Emily Dickinson's Collected Poems

Emily Dickinson's Collected Poems Summary and Analysis of "I heard a Fly buzz -- when I died --"

This poem is another where the speaker is writing from beyond the grave, and like “Because I could not stop for Death,” it is describing the scene of the speaker’s death, although in a very different way. The poem opens with a fly interrupting “The Stillness in the Room,” which, however, is not a permanent peace, since it is “like the Stillness in the Air --/Between the Heaves of Storm –.”

In the next stanza, we see that although the room is so quiet that the speaker can hear a fly buzz, there are in fact many people there, waiting for her death. They have all finished crying (“The Eyes around – had wrung them dry –“) and are preparing for her final moments (“And Breaths were gathering firm/For that last Onset”), when it is presumed she will see God, who will lead her to the afterlife (“when the King/Be witnessed – in the Room –“).

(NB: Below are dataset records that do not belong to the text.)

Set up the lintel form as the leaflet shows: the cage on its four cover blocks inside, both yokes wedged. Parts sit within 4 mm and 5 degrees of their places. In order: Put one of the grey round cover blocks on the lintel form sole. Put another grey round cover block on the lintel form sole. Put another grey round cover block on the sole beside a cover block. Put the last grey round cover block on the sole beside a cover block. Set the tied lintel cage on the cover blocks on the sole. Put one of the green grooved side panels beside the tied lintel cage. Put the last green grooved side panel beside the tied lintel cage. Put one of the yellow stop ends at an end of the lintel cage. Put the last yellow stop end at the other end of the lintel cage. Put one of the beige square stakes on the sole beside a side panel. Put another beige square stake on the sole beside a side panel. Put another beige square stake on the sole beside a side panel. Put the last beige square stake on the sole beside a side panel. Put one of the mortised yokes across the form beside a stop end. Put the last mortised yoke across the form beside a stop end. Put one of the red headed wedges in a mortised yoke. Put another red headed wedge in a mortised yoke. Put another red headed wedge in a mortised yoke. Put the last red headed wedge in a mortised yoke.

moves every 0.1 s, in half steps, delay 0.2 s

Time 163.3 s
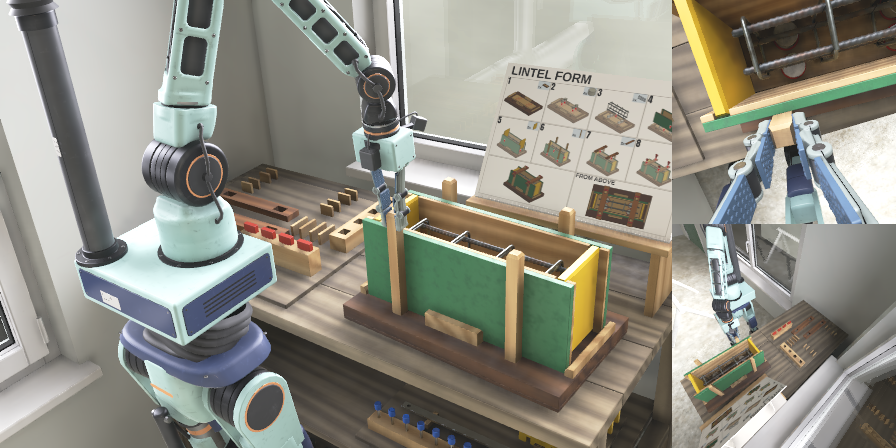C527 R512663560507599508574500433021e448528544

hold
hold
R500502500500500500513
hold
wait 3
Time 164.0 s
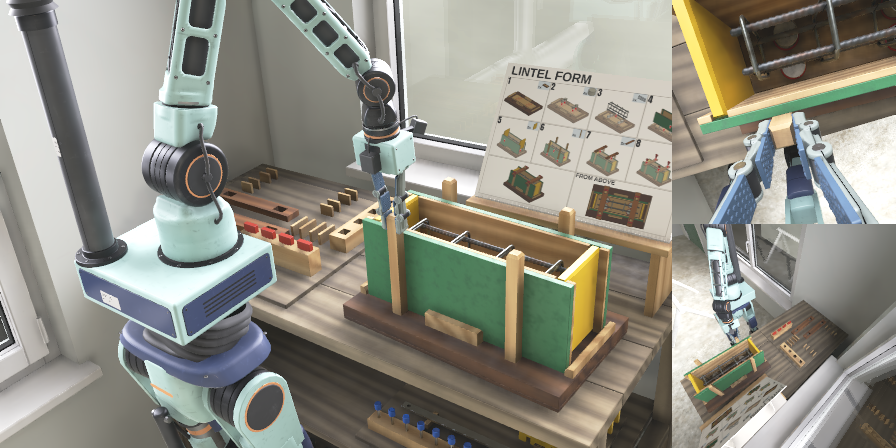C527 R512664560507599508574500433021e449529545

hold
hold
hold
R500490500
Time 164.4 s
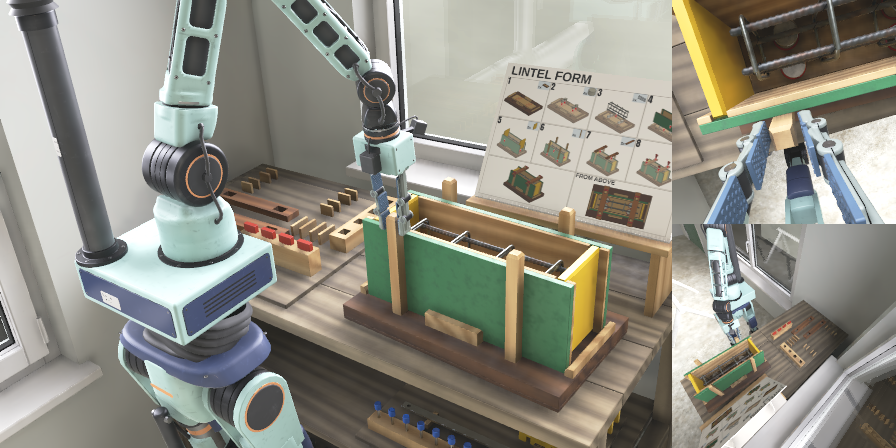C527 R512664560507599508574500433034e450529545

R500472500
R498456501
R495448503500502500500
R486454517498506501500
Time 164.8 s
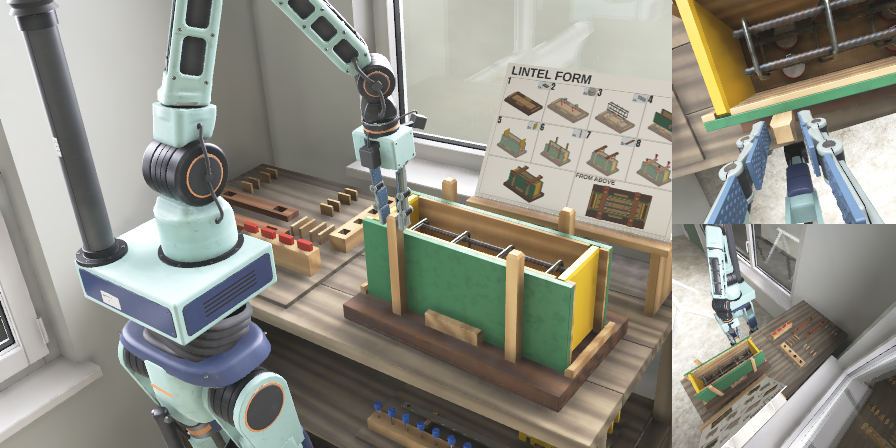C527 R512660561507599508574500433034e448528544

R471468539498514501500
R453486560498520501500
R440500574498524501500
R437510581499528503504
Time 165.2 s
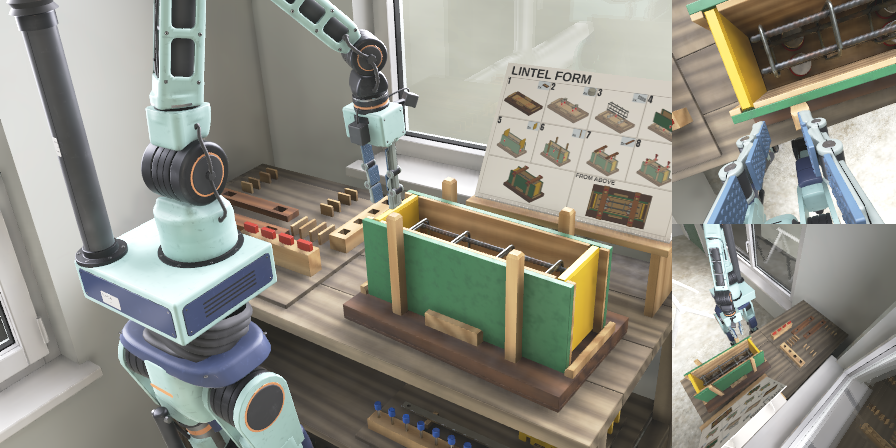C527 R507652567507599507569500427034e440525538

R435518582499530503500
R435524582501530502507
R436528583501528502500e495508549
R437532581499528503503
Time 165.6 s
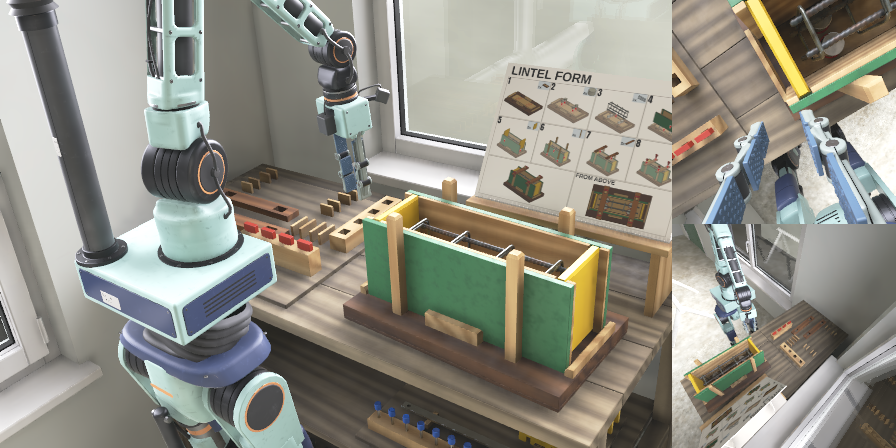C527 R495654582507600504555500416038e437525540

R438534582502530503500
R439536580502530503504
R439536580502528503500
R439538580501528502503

The speaker, as per the Victorian tradition of death bed scenes, then wills away all of her material possessions (“I willed my Keepsakes – Signed away/What portion of me be/Assignable”). A fly then interrupts the scene, and its “uncertain stumbling buzz” distracts the speaker, gets between her and “the light” of death, or more probably, what the speaker hopes will follow death. The speaker then loses consciousness—“And then the Windows failed – and then/I could not see to see –,” which ends the poem, as we can imagine, with her death.

Analysis

Like many of her poems, “I heard a Fly buzz – when I died –“ has a speaker who communicates to the reader from beyond the grave. This poem, however, unlike “Because I could not stop for Death,“ is focused not on what comes after death—eternity and the afterlife—but instead is focused on the actual rites of dying, of having one’s last moments. Indeed, this poem’s only dealings with the question of afterlife and eternity come in the fact that the speaker is speaking from beyond the grave, and in order to speak must have some kind of existence after death.

The clues that the death scene itself is the most important element of the poem is clear for several reasons. First, the poem is entirely located in a room—even in its metaphors, the perspective does not leave the room, with the only exception being the imagined still air between “the Heaves of Storm,” which is a generic enough image not to pull the reader out of the bedroom. In addition, Dickinson repeats the phrase “in the Room,” in the first and second stanzas, making sure the reader has not wandered away from this setting.

Finally, the fly’s importance also emphasizes this focus on the process of death. Were it the afterlife, faith, or the journey to eternity that proved most important, the fly would be a minor character; but it is, instead, the only significant character besides the speaker in the poem and the character that best represents the poem’s climactic moment. Its significance is so apparent that it comes between the speaker and “the light" -- this small, very earthly bug thus supplants spirituality and the afterlife.

This bug and its consequences ultimately represents the speaker’s inability to hold on to spirituality, faith, or hope, in the face of death. The speaker is participating in a common deathbed ritual of the time—people would, as the end came near, will away their possessions, followed by a kind of climax where they would announce the presence of God or of some spirit ready to take them to the next life, before they died, and all of this before an audience of their close friends and family.

Dickinson’s speaker succeeds in willing away her objects, but she is distracted by the idea that not all of her is “assignable”—presumably, this unassignable part being her spirit or soul. Just as she has this thought, and thus is likely close to seeing “the light” and announcing that “the King/Be witnessed – in the Room –,“ she is interrupted by the fly. This fly, which reminds us of the most physical aspects of death, the rotting and decomposition of the corpse, stands between the speaker and the spiritual “light.” While physicality distracts the speaker from a final revelation, however, the poem does not say that all hope should be lost, for the speaker’s very ability to write this poem means that there is an afterlife, after all.